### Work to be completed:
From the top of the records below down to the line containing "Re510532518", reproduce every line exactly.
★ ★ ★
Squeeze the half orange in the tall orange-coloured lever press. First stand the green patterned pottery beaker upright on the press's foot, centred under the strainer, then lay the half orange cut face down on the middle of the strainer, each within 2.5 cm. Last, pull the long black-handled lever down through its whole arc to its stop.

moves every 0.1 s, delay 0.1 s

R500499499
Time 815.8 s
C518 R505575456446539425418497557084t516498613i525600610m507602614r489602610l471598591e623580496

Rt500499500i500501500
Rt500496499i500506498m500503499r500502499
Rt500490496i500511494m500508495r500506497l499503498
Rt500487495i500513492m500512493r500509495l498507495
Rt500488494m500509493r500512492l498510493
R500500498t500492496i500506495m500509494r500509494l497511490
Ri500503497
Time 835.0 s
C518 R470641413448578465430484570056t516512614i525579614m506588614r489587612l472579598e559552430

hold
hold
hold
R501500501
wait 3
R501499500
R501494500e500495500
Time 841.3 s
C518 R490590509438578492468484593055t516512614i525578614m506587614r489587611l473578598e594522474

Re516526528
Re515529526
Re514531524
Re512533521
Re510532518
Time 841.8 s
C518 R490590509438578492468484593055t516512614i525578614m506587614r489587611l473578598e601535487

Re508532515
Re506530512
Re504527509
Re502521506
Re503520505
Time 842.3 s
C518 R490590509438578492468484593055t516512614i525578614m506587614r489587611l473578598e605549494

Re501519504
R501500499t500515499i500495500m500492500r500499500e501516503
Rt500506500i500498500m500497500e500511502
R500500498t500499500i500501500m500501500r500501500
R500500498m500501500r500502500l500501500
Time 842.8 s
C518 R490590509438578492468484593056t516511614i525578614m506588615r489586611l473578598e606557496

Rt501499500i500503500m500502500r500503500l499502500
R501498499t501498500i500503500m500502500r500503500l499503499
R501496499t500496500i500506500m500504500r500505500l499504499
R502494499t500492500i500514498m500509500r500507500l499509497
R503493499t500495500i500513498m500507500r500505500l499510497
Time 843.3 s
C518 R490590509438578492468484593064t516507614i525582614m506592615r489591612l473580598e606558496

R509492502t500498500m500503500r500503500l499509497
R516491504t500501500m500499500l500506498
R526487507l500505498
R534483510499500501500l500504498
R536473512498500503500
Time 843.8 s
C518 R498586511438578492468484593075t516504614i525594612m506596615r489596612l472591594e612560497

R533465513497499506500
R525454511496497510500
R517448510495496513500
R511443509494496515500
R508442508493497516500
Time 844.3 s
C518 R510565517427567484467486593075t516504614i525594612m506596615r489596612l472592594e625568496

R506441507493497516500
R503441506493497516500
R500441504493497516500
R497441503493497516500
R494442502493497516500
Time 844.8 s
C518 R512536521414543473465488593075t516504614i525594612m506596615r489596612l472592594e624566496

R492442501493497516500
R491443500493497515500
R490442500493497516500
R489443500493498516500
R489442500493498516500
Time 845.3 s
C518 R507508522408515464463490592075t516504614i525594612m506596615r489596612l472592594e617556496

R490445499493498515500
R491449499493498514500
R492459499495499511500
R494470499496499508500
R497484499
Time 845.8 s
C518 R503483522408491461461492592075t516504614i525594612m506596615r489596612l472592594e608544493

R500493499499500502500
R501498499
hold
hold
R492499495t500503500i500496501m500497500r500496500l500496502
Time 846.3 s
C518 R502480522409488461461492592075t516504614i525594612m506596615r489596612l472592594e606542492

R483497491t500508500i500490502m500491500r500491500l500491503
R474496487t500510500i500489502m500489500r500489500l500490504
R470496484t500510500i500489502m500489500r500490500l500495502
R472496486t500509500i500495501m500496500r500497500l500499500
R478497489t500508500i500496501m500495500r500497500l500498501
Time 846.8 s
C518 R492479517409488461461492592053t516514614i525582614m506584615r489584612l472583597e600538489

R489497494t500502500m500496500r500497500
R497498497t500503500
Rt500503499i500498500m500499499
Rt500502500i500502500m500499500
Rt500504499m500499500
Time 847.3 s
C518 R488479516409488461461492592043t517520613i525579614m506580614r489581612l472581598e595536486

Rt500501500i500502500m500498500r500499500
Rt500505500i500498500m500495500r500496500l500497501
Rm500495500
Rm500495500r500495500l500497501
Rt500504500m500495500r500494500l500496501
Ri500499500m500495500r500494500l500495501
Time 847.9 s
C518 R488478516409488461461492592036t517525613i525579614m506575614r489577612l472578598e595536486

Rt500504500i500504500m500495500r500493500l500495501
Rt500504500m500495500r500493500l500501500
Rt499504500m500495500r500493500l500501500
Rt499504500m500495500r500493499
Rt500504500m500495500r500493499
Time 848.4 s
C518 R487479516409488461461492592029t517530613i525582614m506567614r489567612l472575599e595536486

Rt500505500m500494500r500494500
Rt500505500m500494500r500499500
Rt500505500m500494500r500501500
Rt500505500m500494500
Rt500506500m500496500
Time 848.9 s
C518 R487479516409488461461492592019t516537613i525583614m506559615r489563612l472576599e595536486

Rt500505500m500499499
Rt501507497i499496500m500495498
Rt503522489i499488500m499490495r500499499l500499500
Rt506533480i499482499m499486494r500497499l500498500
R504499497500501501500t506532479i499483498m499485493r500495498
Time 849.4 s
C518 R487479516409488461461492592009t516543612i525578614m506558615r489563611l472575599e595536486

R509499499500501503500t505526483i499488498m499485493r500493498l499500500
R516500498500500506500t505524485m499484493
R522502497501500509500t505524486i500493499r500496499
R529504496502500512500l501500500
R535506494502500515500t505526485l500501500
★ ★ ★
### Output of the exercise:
Squeeze the half orange in the tall orange-coloured lever press. First stand the green patterned pottery beaker upright on the press's foot, centred under the strainer, then lay the half orange cut face down on the middle of the strainer, each within 2.5 cm. Last, pull the long black-handled lever down through its whole arc to its stop.

moves every 0.1 s, delay 0.1 s

R500499499
Time 815.8 s
C518 R505575456446539425418497557084t516498613i525600610m507602614r489602610l471598591e623580496

Rt500499500i500501500
Rt500496499i500506498m500503499r500502499
Rt500490496i500511494m500508495r500506497l499503498
Rt500487495i500513492m500512493r500509495l498507495
Rt500488494m500509493r500512492l498510493
R500500498t500492496i500506495m500509494r500509494l497511490
Ri500503497
Time 835.0 s
C518 R470641413448578465430484570056t516512614i525579614m506588614r489587612l472579598e559552430

hold
hold
hold
R501500501
wait 3
R501499500
R501494500e500495500
Time 841.3 s
C518 R490590509438578492468484593055t516512614i525578614m506587614r489587611l473578598e594522474

Re516526528
Re515529526
Re514531524
Re512533521
Re510532518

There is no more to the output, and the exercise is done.